By Scott Tindal, Co-Founder, Fuelin

If you’re training consistently through V.O2, you’re likely paying close attention to the variables that drive performance — load, intensity, and recovery. You likely follow the cadence recommendations, the effort, and the durations. But one habit quietly undermines a lot of well-structured training: eating the same way every day, regardless of what’s actually on the schedule.

We call it static eating, and it’s more common than most athletes realize.

Here’s what it typically looks like. Monday is a 90-minute aerobic run. Wednesday is a 30-minute recovery jog. Friday is an Interval session. But across all three days, the meals, macros, and the total energy intake look essentially the same — same portions, same macronutrient split, same same same. It feels disciplined. In practice, it’s misaligned. This is likely because you are using a generic macro tracker that is designed for weight loss. You are not using a nutrition coach that tells you how much to eat to be your best & perform optimally. Generic macro trackers will tell you how little you need to eat to drop some weight with no context around your training schedule. Big big difference!

The Problem with Eating the Same Way Every Day

Your training load is likely not constant, and your energy requirements aren’t either. The difference in fuel demand between a threshold session and a shakeout run is significant. When your nutrition doesn’t reflect that difference, one of two things happens: you’re under-fuelling on hard days and blunting both performance and recovery, or you’re over-fuelling on easy days and storing what the body has no use for.

Neither outcome is neutral. Both compounds over time.

The physiology here is well-established. Carbohydrates are the primary fuel source for moderate to high-intensity running. When training demand is high, your muscles need adequate glycogen to sustain the session and to begin the recovery process afterward. Restrict carbohydrate on those days, and the effects are predictable: flat legs, reduced output, and adaptation that doesn’t quite land. In some cases, you start to enter Low Energy Availability (LEA) territory when this is on an extended period of time – this can be as little as seven days for female athletes. This is not always a problem, and there will always be periods of time when an athlete is in lower energy availability when attempting to lose body weight or body fat. Just how far that deficit is or for how long is the key to not getting sick, injured, or worse.

Load-Matched Nutrition

The approach we use at Fuelin is straightforward: align macronutrient intake to the actual demand of each training day, relative to your body composition and goals.

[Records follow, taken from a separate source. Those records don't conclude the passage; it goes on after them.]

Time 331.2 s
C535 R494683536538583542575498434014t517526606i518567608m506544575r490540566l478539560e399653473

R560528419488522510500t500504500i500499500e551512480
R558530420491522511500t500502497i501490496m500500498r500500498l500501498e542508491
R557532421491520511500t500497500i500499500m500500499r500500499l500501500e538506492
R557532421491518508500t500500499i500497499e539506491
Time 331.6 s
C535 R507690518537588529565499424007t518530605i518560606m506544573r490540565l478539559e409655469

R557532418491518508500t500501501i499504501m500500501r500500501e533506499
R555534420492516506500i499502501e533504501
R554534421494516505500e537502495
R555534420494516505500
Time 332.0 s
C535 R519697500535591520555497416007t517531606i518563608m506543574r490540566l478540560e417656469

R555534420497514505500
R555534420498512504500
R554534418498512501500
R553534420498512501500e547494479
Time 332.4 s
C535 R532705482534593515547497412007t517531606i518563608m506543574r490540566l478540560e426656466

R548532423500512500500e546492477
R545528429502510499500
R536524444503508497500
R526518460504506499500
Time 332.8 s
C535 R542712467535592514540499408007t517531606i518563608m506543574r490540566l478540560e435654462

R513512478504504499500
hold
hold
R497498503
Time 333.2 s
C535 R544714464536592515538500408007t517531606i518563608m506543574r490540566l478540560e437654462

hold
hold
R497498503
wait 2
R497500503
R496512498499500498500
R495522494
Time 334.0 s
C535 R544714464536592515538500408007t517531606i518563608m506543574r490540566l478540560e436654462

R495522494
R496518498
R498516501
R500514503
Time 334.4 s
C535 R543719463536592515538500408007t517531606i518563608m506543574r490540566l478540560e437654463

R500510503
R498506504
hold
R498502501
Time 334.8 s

Higher training load days call for more carbohydrate — before, during, and after sessions where intensity and duration warrant it. Lower load days can pull carbohydrates back. Protein stays consistent across all days to support muscle repair and maintenance. Fat adjusts to meet remaining energy needs. I will say that some rest days can have fairly high carb intakes set as well, certainly in the evening for dinner when the next day’s early morning training sessions demand it. Being prepared and looking beyond the day is a KEY element of a truly periodised and personalised nutrition program.

This isn’t about precision for its own sake. It’s about making sure the food and energy you’re eating is doing something useful relative to what your body is being asked to do.

Why It Matters in the Context of V.O2

V.O2 structures training with intent — each session serves a specific purpose within the broader plan. Nutrition works the same way. Nutrition should always support the training. The training does not support nutrition. When your fueling reflects the periodisation of your training, you give your body the conditions it needs to actually absorb the work and adapt to those demands. When it doesn’t, you’re leaving adaptation on the table regardless of how well you execute the sessions themselves. When you get your nutrition wrong, the easy sessions get harder alongside the threshold and tempo sessions as well. 

A practical starting point: look at your week, identify the sessions with the highest load, and treat those as your higher carbohydrate days (>4.0g/kg). Recovery days and rest days are your lower carbohydrate days (<1.8 – 4g/kg). The total amount of carbs will be dependent on your total training volume, your bodyweight, and your body composition goals. Keep protein consistent (1.8-3.0g/kg) throughout. That’s the basic framework — everything else builds from there.

The Bottom Line

Static eating is a default, not a strategy. Your V.O2 training load changes across the week, and your nutrition needs to account for that. When it does, recovery improves, sessions become more productive, and the training you’re putting in via V.O2 actually translates.